In the realm of vector network analyzers (VNAs), enthusiasts and professionals alike often face a daunting choice between two main types of commercial offerings. On one hand, there are the relatively inexpensive models that come with limited capabilities, making them suitable only for basic tasks. On the other hand, there are full-featured VNAs that provide extensive functionalities but come with a hefty price tag that can be intimidating. This disparity leaves a noticeable gap in the market, particularly for those requiring high-quality performance in the microwave frequency bands.

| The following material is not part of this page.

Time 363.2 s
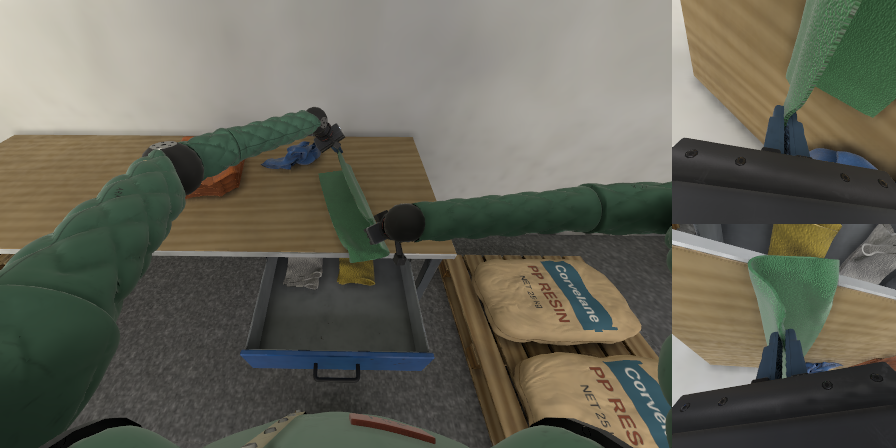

However, a compelling solution has emerged through the ingenuity of [Henrik Forsten], who took on the challenge of building his own VNA. This innovative project not only showcases his technical skills but also highlights a growing trend among DIY enthusiasts who seek to bridge the gap between affordability and performance. Henrik's latest build has garnered even more admiration than his previous endeavor, thanks to significant improvements and fixes that address the shortcomings of his earlier design.

One of Henrik's primary goals was to keep the project budget-friendly while still achieving precise measurement capabilities. This required careful planning and some necessary compromises in design. The Bill of Materials for this impressive creation includes dual-channel broadband RF mixer chips that enable the analysis of a wide range of frequencies. Furthermore, high-speed 12-bit analog-to-digital converters (ADCs) are employed to ensure accurate data conversion, and a fast Field-Programmable Gate Array (FPGA) is responsible for processing the large amount of data generated during measurements.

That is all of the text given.